Dieser hatte im Bericht zu einem anderen Fall angegeben, „unangemessenes Verhalten“ des damaligen Washingtoner Erzbischofs McCarrick beobachtet und auch selbst erlebt zu haben. „Der gesamte Bericht wurde unverzüglich dem Apostolischen Nuntius ausgehändigt“, so Wuerl, der zu dieser Zeit Bischof von Pittsburgh war. Da sich die Anschuldigen in der Beschwerde aus dem Jahr 2004 auf McCarricks Verhalten gegenüber einem Erwachsenen bezogen, habe er sich anschließend nicht weiter mit der Angelegenheit befasst.

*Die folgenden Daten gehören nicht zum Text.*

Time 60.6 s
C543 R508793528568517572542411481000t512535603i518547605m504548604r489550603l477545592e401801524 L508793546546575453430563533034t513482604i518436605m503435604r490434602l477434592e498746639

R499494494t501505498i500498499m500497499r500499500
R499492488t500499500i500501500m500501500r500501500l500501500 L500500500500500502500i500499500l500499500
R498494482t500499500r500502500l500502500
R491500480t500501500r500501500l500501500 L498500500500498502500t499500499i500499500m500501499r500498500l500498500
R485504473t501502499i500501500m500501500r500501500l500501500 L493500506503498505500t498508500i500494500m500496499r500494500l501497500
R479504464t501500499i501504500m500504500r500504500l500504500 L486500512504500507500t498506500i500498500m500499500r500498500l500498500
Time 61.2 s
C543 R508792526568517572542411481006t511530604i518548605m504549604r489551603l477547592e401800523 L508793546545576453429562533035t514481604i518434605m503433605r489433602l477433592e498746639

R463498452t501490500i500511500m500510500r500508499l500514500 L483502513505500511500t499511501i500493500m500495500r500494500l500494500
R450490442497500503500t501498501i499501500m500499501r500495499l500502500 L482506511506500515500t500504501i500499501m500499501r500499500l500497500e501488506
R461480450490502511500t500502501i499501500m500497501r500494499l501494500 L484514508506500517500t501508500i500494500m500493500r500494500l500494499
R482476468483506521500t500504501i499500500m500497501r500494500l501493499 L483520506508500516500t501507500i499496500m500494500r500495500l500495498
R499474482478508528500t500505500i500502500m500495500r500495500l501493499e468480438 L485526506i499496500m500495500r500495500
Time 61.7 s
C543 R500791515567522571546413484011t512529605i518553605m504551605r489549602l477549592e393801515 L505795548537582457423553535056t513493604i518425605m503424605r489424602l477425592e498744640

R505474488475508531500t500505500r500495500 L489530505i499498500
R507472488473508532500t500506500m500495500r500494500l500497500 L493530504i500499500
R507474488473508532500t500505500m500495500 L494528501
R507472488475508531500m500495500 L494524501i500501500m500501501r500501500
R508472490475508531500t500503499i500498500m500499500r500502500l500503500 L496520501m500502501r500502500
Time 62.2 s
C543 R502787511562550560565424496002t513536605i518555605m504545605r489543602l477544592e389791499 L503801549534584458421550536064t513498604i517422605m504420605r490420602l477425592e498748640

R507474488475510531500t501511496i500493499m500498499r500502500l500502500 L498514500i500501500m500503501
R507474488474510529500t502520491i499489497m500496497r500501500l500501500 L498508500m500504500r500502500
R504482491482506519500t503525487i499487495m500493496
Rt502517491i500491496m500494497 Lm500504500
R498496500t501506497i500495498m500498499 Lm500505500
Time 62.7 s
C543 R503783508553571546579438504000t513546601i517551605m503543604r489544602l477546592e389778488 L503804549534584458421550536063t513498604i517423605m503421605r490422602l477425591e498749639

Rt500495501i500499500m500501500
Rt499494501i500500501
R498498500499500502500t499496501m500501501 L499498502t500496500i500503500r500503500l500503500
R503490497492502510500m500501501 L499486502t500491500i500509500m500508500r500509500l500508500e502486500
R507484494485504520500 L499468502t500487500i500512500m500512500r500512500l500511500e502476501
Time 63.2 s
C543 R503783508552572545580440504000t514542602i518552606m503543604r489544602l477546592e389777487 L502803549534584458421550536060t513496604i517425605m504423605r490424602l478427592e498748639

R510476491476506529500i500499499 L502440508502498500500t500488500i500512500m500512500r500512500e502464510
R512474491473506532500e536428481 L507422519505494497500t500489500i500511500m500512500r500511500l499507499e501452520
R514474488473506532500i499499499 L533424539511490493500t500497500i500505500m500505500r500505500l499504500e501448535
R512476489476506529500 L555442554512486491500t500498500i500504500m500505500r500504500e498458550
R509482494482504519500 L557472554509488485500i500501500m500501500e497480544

Einschlägige Vorwürfe seit 2004 bekannt

Die „Washington Post“ hatte kürzlich berichtet, Wuerl habe bereits 2004 von einschlägigen Vorwürfen gegen McCarrick gewusst. Ein Betroffener hatte die Zeitung auf ein entsprechendes Dokument hingewiesen, das Wuerl damals bekannt gewesen sein musste. Vor seiner Emeritierung im Oktober hatte der 78-Jährige stets bestritten, von Gerüchten über sexuelles Fehlverhalten seines Amtsvorgängers gehört zu haben. Papst Franziskus hatte den 88-jährigen McCarrick im Juni 2018 aus dem Kardinalsstand entlassen. Ihm wird vorgeworfen, über einen längeren Zeitraum hinweg mindestens zwei minderjährige Jungen sexuell missbraucht zu haben. Zudem soll er über Jahrzehnte hinweg Priester und Seminaristen zum Sex verführt haben.